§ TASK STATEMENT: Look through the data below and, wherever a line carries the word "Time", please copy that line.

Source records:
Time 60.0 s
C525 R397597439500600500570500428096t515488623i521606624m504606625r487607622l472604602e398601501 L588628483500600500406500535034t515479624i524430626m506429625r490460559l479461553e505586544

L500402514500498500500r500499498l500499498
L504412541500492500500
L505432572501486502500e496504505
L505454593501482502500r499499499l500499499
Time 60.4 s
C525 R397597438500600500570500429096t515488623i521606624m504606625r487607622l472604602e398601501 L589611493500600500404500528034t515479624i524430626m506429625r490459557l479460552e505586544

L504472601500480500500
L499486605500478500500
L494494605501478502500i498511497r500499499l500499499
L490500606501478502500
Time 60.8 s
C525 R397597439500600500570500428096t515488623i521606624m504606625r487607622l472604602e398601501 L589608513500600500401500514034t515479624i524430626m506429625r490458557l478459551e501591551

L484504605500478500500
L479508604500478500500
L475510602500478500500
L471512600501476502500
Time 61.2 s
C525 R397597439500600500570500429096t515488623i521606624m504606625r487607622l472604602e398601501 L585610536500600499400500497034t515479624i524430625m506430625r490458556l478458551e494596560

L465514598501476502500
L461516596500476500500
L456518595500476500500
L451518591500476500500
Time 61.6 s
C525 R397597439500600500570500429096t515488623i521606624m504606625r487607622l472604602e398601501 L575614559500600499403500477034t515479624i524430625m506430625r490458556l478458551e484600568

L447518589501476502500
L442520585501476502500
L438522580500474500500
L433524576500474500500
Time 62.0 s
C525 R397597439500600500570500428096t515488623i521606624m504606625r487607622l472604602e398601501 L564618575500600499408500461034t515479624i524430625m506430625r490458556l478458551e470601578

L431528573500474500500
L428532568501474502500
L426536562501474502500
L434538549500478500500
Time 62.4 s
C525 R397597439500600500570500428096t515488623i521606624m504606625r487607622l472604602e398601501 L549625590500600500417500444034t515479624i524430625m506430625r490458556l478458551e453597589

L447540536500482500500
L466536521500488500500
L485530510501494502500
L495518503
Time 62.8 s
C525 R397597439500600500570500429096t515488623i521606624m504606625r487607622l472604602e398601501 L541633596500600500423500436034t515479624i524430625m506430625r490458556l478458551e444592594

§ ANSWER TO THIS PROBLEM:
Time 60.0 s
Time 60.4 s
Time 60.8 s
Time 61.2 s
Time 61.6 s
Time 62.0 s
Time 62.4 s
Time 62.8 s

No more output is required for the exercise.